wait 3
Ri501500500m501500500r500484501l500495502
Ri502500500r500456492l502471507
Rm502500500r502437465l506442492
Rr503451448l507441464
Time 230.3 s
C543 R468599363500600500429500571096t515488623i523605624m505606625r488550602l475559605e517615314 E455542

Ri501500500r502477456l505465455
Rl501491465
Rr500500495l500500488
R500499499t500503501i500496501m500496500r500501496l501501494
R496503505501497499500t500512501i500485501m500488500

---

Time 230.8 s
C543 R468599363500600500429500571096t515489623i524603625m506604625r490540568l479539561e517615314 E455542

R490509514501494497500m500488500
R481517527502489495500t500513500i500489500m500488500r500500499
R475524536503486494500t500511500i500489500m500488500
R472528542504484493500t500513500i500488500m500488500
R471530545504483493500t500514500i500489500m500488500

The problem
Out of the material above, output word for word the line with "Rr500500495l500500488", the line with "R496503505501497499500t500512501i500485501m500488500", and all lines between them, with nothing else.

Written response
Rr500500495l500500488
R500499499t500503501i500496501m500496500r500501496l501501494
R496503505501497499500t500512501i500485501m500488500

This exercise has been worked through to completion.